During winter-weather conditions near Sásabe, Arizona, humanitarian volunteers evacuated some of a group of about 400 migrants waiting to turn themselves in to Border Patrol near the border wall, bringing them to the nearby Border Patrol station for processing. Some reported that agents threatened them with arrest for smuggling undocumented people.

At the Kino Border Initiative’s shelter in Nogales, most migrants—many of them families with small children—are now from southern Mexico, especially the embattled state of Guerrero. 83 percent now say they are fleeing violence, a much larger share than before, reported Arizona Public Media.

The government of Honduras registered 38,495 migrants transiting its territory in January. Most were from Venezuela, Cuba, Haiti, Ecuador, and Guinea.
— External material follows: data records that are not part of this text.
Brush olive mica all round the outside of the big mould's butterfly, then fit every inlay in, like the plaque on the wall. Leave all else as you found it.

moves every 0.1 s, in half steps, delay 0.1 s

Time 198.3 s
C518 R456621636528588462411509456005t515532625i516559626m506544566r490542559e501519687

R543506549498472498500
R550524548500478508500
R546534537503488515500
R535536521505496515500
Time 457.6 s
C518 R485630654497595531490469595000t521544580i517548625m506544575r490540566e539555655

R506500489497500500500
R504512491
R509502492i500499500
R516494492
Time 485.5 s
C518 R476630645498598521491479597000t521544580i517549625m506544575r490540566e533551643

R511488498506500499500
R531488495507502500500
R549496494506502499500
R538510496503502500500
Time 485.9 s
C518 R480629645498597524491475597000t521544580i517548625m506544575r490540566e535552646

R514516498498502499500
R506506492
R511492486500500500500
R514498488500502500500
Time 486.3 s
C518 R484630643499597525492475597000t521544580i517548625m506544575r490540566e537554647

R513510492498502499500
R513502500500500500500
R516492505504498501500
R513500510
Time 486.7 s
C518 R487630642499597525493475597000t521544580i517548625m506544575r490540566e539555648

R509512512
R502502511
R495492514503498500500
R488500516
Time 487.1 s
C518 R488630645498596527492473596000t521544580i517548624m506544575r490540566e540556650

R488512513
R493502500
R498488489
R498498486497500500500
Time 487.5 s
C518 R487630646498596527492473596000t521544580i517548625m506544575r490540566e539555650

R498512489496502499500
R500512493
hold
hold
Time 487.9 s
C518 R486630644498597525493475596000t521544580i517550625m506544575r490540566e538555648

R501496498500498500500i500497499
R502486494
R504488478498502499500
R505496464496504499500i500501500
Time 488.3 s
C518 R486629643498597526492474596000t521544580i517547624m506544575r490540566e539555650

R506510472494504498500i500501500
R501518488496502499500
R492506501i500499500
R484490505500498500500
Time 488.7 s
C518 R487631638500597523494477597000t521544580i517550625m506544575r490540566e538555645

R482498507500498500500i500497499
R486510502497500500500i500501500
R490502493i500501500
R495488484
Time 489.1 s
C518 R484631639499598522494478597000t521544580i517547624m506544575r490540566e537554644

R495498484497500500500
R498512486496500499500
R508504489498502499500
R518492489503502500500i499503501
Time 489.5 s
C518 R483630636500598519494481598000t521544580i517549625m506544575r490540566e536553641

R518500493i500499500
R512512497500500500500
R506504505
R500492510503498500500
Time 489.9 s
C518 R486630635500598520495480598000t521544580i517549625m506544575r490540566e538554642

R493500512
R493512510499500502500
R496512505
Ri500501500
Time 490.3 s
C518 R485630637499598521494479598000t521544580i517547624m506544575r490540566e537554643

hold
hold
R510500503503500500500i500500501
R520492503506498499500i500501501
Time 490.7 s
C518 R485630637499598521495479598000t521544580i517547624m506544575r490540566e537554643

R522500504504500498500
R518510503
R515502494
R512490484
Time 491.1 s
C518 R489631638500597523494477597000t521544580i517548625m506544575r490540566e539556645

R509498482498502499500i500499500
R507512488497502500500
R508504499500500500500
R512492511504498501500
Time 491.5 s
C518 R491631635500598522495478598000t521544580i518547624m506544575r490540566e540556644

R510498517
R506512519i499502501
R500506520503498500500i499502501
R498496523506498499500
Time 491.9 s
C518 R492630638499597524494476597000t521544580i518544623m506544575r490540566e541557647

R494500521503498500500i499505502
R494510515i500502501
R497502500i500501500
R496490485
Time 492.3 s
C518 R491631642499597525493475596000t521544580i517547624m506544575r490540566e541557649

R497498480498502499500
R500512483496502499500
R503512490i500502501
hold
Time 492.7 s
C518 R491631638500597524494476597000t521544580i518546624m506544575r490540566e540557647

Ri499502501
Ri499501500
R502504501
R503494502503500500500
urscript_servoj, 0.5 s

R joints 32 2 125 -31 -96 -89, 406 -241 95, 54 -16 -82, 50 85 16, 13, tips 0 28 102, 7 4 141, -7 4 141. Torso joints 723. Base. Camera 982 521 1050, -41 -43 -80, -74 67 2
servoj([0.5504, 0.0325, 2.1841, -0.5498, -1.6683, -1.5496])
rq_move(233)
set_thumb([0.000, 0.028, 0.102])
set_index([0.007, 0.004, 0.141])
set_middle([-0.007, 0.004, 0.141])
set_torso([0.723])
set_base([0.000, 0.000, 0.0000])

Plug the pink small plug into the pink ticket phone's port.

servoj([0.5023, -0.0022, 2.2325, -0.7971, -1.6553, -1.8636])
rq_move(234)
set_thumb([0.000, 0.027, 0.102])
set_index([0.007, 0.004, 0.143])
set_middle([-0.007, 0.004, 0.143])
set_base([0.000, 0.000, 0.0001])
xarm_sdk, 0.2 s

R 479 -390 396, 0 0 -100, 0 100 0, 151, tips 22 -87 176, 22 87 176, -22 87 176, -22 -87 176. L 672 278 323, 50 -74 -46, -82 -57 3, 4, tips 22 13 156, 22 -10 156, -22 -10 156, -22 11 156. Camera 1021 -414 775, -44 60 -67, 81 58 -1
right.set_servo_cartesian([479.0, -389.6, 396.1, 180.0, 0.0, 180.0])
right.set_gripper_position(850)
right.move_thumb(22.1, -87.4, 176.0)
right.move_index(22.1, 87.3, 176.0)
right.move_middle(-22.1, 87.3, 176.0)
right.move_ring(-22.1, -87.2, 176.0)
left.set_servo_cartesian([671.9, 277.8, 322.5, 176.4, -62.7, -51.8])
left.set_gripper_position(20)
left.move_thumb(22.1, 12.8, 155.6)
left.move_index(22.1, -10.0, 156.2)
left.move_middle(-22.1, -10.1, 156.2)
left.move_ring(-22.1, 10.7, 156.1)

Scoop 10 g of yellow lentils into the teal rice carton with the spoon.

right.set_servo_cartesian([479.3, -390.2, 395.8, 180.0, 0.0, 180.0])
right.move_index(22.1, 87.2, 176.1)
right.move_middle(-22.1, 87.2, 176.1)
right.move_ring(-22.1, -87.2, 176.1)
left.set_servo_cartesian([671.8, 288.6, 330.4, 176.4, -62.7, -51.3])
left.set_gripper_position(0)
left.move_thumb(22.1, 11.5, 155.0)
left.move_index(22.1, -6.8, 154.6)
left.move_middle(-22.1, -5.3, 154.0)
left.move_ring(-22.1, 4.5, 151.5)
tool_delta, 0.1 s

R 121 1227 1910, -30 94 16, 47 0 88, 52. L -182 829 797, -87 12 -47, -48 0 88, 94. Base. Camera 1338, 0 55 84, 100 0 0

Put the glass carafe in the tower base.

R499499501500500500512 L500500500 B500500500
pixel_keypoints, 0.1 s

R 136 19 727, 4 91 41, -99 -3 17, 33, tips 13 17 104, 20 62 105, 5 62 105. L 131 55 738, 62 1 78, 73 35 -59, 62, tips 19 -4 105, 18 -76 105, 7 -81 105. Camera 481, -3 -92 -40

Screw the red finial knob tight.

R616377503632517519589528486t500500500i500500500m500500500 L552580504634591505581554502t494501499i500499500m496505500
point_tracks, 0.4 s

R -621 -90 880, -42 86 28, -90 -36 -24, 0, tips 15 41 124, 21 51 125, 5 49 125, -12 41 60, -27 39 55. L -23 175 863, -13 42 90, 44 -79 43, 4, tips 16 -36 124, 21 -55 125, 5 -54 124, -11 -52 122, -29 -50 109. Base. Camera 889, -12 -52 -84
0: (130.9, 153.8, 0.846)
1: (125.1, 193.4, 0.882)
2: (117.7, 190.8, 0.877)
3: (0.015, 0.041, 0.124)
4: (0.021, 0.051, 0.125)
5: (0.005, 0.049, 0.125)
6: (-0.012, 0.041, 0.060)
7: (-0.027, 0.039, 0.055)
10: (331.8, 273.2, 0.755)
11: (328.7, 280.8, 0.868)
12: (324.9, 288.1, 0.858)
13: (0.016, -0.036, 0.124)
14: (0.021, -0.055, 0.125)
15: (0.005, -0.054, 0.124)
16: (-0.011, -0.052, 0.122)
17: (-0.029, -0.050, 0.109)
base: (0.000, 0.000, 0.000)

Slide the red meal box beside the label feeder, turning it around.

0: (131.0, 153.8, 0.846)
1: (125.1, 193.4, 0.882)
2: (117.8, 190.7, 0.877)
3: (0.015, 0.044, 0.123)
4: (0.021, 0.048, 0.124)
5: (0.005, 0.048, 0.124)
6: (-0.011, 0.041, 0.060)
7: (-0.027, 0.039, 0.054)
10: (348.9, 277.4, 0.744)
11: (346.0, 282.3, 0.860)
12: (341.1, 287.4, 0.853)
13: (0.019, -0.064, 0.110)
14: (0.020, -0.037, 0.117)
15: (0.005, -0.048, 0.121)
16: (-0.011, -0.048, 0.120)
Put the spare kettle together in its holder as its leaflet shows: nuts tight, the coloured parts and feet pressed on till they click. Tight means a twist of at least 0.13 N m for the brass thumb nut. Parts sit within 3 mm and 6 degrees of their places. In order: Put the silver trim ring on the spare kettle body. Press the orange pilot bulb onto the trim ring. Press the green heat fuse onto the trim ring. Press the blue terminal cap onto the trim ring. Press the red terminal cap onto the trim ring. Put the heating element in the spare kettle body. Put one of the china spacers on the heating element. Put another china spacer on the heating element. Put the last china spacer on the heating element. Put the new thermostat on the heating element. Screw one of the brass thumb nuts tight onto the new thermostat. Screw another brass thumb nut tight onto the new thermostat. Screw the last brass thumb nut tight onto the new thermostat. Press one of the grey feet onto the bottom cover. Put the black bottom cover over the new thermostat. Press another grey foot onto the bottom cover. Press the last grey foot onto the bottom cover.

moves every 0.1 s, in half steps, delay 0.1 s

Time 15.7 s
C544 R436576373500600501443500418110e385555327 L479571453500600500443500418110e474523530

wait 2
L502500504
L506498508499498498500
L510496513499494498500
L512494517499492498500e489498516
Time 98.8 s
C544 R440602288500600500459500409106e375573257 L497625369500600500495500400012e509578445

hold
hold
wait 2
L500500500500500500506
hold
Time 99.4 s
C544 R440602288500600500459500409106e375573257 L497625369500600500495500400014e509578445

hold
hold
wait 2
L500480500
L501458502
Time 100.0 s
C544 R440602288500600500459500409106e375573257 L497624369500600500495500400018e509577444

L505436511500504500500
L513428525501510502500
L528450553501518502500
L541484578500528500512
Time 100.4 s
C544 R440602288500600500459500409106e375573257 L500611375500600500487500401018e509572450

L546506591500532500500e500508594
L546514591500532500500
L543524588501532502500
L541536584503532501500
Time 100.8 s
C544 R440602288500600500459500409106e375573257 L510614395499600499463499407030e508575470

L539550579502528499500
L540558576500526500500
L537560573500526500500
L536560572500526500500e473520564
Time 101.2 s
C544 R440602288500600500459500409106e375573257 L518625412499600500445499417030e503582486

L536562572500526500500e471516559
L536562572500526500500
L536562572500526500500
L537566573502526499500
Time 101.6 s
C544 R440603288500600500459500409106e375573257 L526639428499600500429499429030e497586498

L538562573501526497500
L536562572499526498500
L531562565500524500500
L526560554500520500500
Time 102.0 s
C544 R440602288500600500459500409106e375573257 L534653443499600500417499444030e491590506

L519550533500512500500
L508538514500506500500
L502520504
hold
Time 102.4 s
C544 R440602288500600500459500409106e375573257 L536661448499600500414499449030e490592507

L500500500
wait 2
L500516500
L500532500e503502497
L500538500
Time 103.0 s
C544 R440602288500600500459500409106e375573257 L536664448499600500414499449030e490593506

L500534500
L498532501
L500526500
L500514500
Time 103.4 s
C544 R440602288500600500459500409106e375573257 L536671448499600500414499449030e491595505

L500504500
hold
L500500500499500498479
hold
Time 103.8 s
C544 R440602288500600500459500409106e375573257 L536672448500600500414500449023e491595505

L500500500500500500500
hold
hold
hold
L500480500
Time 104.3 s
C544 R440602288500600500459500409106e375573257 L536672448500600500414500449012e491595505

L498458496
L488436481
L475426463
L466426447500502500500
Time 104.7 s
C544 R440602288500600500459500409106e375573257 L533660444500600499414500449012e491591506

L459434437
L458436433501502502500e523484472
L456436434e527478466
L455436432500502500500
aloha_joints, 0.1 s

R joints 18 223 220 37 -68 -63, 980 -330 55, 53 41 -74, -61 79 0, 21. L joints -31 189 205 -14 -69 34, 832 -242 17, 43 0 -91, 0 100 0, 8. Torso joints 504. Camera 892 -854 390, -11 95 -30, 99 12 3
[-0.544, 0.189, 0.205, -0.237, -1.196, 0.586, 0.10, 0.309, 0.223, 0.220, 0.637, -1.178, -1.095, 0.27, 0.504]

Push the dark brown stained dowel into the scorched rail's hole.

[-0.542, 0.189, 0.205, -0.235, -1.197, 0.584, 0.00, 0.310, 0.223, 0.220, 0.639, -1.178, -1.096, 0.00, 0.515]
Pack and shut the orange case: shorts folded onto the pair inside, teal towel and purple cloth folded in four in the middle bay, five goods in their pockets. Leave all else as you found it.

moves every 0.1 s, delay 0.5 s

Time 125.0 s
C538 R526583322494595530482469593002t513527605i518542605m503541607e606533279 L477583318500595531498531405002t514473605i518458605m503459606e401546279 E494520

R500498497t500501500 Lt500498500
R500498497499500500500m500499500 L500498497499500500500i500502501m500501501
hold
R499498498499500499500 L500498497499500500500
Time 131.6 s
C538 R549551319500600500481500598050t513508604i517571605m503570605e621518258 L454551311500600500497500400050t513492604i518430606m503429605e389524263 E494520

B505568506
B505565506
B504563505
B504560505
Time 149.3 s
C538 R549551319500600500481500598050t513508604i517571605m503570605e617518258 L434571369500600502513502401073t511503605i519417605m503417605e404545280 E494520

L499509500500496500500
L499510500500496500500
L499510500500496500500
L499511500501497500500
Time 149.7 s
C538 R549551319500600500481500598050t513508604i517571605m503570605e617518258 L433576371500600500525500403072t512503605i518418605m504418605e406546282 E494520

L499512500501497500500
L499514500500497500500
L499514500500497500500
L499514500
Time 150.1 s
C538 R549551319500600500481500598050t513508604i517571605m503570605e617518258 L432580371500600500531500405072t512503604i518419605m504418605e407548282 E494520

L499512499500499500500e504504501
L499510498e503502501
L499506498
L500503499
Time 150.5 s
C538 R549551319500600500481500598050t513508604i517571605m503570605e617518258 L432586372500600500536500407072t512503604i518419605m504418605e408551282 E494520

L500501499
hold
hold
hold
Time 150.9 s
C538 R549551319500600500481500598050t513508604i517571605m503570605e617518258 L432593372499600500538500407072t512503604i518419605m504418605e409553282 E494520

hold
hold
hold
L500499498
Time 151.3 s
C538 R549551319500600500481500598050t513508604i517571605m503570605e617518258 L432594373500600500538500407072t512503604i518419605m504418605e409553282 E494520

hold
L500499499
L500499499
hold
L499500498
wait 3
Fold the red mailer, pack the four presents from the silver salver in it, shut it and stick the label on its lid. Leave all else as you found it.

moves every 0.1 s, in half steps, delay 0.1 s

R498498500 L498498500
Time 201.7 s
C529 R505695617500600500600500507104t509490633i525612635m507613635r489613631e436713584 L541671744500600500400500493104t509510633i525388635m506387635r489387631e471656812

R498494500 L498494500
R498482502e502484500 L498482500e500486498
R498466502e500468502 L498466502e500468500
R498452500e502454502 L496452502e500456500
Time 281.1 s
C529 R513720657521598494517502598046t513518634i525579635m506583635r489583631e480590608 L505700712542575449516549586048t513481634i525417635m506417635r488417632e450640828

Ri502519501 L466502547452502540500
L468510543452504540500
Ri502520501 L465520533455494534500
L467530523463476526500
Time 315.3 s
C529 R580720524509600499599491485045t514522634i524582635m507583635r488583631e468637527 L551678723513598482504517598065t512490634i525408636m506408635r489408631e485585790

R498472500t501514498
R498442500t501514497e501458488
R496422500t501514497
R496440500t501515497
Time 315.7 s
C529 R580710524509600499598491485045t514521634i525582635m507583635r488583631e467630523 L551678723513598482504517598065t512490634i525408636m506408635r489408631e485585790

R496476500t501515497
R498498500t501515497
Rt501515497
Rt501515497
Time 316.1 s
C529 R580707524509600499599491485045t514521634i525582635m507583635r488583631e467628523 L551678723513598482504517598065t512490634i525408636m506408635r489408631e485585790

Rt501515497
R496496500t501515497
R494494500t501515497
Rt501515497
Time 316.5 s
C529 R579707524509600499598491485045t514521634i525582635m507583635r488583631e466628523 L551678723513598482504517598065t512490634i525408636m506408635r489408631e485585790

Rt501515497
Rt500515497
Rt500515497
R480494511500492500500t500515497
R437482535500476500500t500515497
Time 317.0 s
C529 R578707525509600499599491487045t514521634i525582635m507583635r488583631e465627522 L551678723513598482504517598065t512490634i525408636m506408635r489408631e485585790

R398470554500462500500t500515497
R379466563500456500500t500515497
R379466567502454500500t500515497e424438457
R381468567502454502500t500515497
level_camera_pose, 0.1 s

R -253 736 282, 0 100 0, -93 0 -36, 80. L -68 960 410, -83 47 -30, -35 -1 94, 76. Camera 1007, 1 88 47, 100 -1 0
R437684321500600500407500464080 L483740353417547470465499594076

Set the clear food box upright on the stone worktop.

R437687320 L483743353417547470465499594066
Of migrants transiting Honduras surveyed by UNHCR, at least 30 percent “reported having international protection needs because they had to flee their country of origin due to violence or persecution.” 38 percent reported suffering “some form of mistreatment or abuse during their journey,” though infrequently in Honduras.

Analyses and Feature Stories

Axios published a gossip-heavy account of Biden administration infighting, name-calling, and a “winding” and “irritable” President, as officials responded ineffectively to increased migration at the border. “The idea that no one wanted to ‘own it’ came up repeatedly in interviews about the border crisis.”

“It appears that in most cases, it takes about $5,000 to travel to the U.S. border” for Chinese migrants arriving in Jacumba Springs, California, reported Japan-based Nikkei Asia. “Affluent Chinese would not choose to take such a difficult journey” via the Darién Gap, it noted. “Ordinary people are the ones who take on this danger.”

Talking to residents of El Paso, USA Today’s Lauren Villagrán found that a pledge to “shut down the border” means “something different to those who live on the border than to politicians nearly 2,000 miles away in Washington, D.C.”

The Washington Examiner posited a connection between Texas Gov. Greg Abbott’s (R) crackdown on migration and a recent drop in the border-wide share of asylum seekers and other migrants crossing into Texas.